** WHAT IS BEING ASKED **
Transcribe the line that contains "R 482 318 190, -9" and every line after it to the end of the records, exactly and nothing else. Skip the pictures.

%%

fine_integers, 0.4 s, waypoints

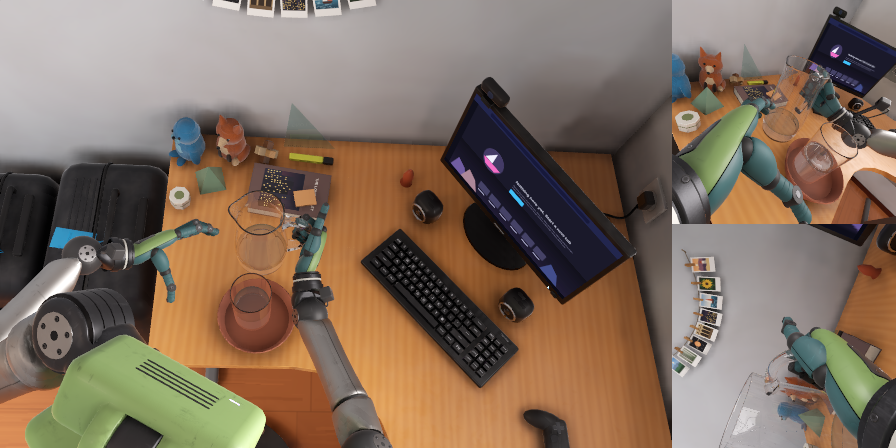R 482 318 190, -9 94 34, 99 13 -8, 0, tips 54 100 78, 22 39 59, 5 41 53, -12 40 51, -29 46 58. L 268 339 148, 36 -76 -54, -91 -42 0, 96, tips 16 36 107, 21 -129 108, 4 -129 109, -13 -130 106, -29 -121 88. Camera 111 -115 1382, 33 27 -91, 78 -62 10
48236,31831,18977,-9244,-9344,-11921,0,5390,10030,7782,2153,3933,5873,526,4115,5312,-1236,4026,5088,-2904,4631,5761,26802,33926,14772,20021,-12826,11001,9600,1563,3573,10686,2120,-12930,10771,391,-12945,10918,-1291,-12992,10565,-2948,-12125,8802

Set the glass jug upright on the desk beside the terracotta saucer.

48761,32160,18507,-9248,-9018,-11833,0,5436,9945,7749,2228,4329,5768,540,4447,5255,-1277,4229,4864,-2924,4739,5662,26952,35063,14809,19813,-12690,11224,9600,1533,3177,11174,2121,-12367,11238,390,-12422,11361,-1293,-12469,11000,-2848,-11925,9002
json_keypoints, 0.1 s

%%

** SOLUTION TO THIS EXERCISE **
R 482 318 190, -9 94 34, 99 13 -8, 0, tips 54 100 78, 22 39 59, 5 41 53, -12 40 51, -29 46 58. L 268 339 148, 36 -76 -54, -91 -42 0, 96, tips 16 36 107, 21 -129 108, 4 -129 109, -13 -130 106, -29 -121 88. Camera 111 -115 1382, 33 27 -91, 78 -62 10
48236,31831,18977,-9244,-9344,-11921,0,5390,10030,7782,2153,3933,5873,526,4115,5312,-1236,4026,5088,-2904,4631,5761,26802,33926,14772,20021,-12826,11001,9600,1563,3573,10686,2120,-12930,10771,391,-12945,10918,-1291,-12992,10565,-2948,-12125,8802

Set the glass jug upright on the desk beside the terracotta saucer.

48761,32160,18507,-9248,-9018,-11833,0,5436,9945,7749,2228,4329,5768,540,4447,5255,-1277,4229,4864,-2924,4739,5662,26952,35063,14809,19813,-12690,11224,9600,1533,3177,11174,2121,-12367,11238,390,-12422,11361,-1293,-12469,11000,-2848,-11925,9002
json_keypoints, 0.1 s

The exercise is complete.